3) Der Vorsitzende beruft eine Vorstandssitzung ein, so oft es erforderlich ist, mindestens jedoch einmal halbjährlich. Die Einladung ergeht in Schriftform unter Mitteilung der Tagesordnung. Über die Vorstandssitzung ist eine Niederschrift anzufertigen.

4) Der Verein wird gerichtlich und außergerichtlich durch jeweils zwei Vorstandsmitglieder vertreten, darunter der/die Vorsitzende oder der/die stellvertretende Vorsitzende (Vorstand im Sinne des § 26 BGB).

  • 11

Mitgliederversammlung

1) Mindestens einmal im Jahr muss eine ordentliche Mitgliederversammlung einberufen werden. Sie wird vom Vorsitzenden des Vereins oder auf Antrag eines Mitgliedes des Vorstandes in Schriftform unter Angabe der Tagesordnung und einer Frist von vierzehn Tagen einberufen.

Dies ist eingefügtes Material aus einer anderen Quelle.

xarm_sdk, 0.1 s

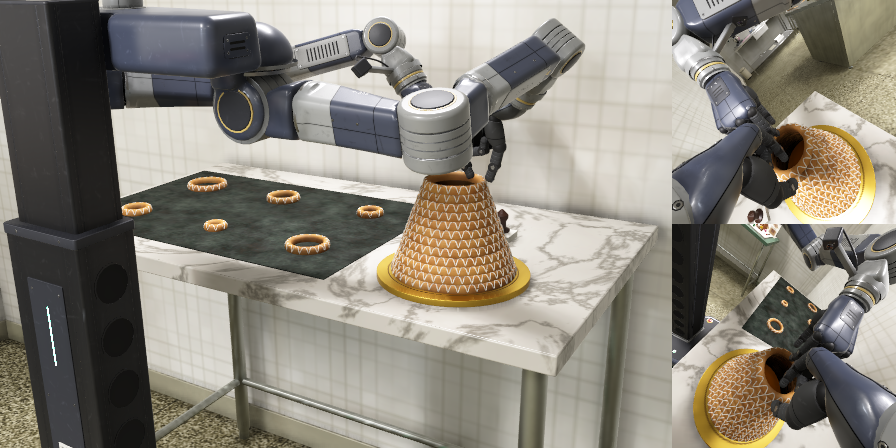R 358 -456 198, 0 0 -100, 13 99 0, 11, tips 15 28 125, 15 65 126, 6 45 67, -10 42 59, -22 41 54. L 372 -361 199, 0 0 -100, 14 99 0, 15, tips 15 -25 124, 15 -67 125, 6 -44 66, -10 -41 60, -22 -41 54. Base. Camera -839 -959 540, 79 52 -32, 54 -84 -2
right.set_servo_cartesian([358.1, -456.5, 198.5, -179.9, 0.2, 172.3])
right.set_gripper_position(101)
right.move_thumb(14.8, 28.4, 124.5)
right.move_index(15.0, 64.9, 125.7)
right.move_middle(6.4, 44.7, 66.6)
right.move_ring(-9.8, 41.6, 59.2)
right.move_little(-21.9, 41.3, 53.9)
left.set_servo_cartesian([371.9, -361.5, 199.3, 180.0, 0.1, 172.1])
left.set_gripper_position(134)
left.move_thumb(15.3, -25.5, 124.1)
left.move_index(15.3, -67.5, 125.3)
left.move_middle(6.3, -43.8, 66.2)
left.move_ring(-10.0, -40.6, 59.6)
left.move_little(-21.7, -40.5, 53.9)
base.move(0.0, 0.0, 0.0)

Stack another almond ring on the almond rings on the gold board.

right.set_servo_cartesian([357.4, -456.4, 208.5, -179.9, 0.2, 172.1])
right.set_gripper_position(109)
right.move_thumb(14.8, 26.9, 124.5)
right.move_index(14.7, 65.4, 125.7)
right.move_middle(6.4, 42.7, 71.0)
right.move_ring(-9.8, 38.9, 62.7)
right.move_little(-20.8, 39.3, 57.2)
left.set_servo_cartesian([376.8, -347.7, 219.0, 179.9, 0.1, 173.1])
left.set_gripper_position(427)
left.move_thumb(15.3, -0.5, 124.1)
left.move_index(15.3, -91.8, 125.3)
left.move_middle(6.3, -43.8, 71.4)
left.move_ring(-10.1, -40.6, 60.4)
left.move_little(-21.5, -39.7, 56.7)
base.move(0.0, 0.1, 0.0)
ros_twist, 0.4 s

2) Die Mitgliederversammlung fasst ihre Beschlüsse mit einfacher Stimmenmehrheit der erschienen Mitglieder. Satzungsänderungen bedürfen der Stimmenmehrheit von mindestens 2/3 der anwesenden Mitglieder. Über die Beschlüsse der Mitgliederversammlung ist eine Niederschrift anzufertigen, die vom Vorsitzenden und vom Schriftführer unterzeichnet werden muss.

3) Die Mitgliederversammlung hat insbesondere folgende Aufgaben:

  1. a) Wahl des Vorstandes
  2. b) Entgegennahme des Jahresberichts
  3. c) Abnahme der ordnungsgemäß geprüften Jahresrechnung des Vorjahres und Entlastung des Vorstandes
  4. d) Festsetzung der Höhe des Mitgliedsbeitrages
  5. e) Beschluss über Satzungsänderung und Auflösung des Vereins
  6. f) Beschluss über den Antrag auf Ausschluss eines Mitglieds
  • 12

Rechnungsprüfer und finanzielles Verfügungsrecht

1) Der Verein bestellt zwei Rechnungsprüfer, die nicht dem Vorstand angehören dürfen. Auftrag der Rechnungsprüfer ist es, den Jahresabschluss zu überprüfen. Über das Ergebnis der Überprüfung ist in der ordentlichen Mitgliederversammlung zu berichten.

2) Der Vorsitzende und der Kassierer sind ermächtigt, über Ausgaben bis zu 250,– €* alleine zu verfügen. Bei Beiträgen über 250,– €* wirkt der gesamte Vorstand mit.

  • 13

Zustimmungserfordernis

1) Satzungsänderungen, die die Zuordnung zur Kirche verändern sowie der Beschluss über die Auflösung des Vereins bedürfen der Zustimmung des Diakonischen Werkes der Evangelischen Kirche im Rheinland.